Why is Colbert in 3rd place behind Kimmel?

The late-night TV ratings reports are out, and they've placed network TV newcomer Stephen Colbert's The Late Show in third place, behind Jimmy Kimmel Live!, and because there is no hope for humanity, The Tonight Show with Jimmy Fallon. This news comes as a disappointment to CBS, which expected Colbert to continue riding his wave of record-breaking popularity from his satirical Comedy Central show. So, why is Colbert now in third place?
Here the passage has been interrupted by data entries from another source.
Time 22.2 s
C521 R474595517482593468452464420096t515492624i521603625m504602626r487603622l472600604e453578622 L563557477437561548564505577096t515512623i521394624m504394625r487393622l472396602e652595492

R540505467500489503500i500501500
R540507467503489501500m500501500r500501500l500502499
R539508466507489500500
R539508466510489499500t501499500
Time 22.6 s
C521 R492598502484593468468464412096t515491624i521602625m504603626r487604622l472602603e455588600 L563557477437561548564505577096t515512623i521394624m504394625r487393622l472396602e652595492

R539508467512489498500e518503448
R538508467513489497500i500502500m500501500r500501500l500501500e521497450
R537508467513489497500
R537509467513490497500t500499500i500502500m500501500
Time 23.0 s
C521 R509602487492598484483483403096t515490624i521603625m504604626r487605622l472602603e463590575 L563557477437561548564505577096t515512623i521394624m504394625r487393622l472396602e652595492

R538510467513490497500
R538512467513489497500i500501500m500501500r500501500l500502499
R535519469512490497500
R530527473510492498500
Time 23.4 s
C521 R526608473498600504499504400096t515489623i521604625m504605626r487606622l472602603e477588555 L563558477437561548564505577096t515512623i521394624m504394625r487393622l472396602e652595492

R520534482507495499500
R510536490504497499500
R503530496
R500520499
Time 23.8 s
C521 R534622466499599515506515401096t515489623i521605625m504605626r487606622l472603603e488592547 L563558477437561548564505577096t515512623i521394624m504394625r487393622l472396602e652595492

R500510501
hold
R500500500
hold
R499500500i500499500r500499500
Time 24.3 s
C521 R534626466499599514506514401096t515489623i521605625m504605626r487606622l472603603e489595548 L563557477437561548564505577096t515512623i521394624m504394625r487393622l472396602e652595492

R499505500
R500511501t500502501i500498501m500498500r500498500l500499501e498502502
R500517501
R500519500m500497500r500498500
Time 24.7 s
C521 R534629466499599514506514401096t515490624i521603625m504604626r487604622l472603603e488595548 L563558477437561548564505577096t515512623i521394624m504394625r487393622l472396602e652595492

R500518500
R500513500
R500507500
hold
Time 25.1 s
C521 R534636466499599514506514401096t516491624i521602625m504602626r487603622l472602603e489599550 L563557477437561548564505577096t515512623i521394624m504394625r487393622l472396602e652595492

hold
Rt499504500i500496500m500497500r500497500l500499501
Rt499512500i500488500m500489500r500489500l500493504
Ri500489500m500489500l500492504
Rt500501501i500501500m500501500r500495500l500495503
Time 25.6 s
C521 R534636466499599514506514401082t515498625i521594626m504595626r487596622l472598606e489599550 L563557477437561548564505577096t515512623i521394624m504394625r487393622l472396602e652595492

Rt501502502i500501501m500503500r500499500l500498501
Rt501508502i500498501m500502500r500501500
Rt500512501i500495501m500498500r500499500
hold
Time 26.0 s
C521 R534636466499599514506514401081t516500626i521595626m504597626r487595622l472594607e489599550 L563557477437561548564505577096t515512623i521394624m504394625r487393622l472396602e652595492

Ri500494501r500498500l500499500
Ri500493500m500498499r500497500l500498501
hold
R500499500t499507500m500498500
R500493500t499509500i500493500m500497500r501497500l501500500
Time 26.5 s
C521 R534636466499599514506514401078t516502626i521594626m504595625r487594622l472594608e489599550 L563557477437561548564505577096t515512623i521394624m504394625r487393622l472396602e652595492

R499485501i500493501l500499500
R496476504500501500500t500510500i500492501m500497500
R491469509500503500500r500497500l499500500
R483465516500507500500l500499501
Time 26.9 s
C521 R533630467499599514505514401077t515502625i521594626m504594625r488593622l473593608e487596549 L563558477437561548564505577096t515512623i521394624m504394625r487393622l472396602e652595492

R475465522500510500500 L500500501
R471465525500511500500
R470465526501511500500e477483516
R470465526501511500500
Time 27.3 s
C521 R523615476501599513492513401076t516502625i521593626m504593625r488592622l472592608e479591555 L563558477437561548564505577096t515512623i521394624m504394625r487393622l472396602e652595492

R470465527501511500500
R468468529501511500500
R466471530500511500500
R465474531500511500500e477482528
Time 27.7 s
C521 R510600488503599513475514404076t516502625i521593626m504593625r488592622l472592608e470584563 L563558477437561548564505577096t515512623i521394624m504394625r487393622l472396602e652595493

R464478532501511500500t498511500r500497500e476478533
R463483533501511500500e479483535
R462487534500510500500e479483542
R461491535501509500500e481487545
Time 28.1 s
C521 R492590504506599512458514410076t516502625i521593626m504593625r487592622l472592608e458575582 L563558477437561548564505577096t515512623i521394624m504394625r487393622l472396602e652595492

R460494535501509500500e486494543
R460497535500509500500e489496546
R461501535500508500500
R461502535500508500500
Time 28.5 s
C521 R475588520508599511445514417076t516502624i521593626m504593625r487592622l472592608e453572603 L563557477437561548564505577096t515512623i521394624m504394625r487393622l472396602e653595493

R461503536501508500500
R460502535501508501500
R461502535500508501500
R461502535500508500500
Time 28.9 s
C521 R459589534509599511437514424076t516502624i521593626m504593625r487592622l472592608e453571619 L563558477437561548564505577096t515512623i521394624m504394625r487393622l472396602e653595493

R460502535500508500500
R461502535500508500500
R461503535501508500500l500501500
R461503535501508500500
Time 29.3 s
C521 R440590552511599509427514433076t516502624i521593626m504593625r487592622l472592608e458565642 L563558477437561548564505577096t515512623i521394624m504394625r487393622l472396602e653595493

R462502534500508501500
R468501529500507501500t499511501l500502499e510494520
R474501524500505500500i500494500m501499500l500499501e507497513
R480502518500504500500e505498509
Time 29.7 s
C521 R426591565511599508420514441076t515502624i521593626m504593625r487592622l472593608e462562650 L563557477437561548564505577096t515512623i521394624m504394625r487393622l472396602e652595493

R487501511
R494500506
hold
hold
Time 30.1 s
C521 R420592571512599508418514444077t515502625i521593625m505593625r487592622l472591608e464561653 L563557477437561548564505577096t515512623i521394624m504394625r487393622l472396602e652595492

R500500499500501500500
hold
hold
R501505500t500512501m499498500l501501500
What appears to be most troubling to viewers is the fact that Colbert has an opinion. While Jimmy Fallon is content to insinuate himself in terrible re-enactments of '90s TV shows and perform comedically tone-deaf impressions of musicians, Colbert replaces that pointlessness with intelligent discussions of world events with important political figures, because that's the responsible thing to do. Fallon is the inoffensive vanilla pillow that lulls you to sleep, while Colbert's difficult political topics aren't the right thing to use to unwind at the end of a long day in the computer mines. Maybe 11:35 at night is too late for the heavy stuff. But damn, does Colbert have the best theme song in the world.

Colbert is also the new guy. No, he isn't new to running a late-night show, but he is very new to running a show as himself, having finally put aside the obliviously right-wing character of "Stephen Colbert" and coming back to his actual beliefs. The word most often used to describe the reason behind these new TV numbers is  "alienating," which is what happens any time someone has a strong opinion about something and is put in front of an audience that may not be interested in hearing it.

Someone has to be third. That's just basic math, so there's no need to panic. When Colbert falls behind the embarrassing James Corden, then we'll start to worry. Acting out career highlights with Matt Damon? They weren't that great the first time, James, and even worse with your sweaty face shoved up in 'em. Come back in five years with numbers that actually say something.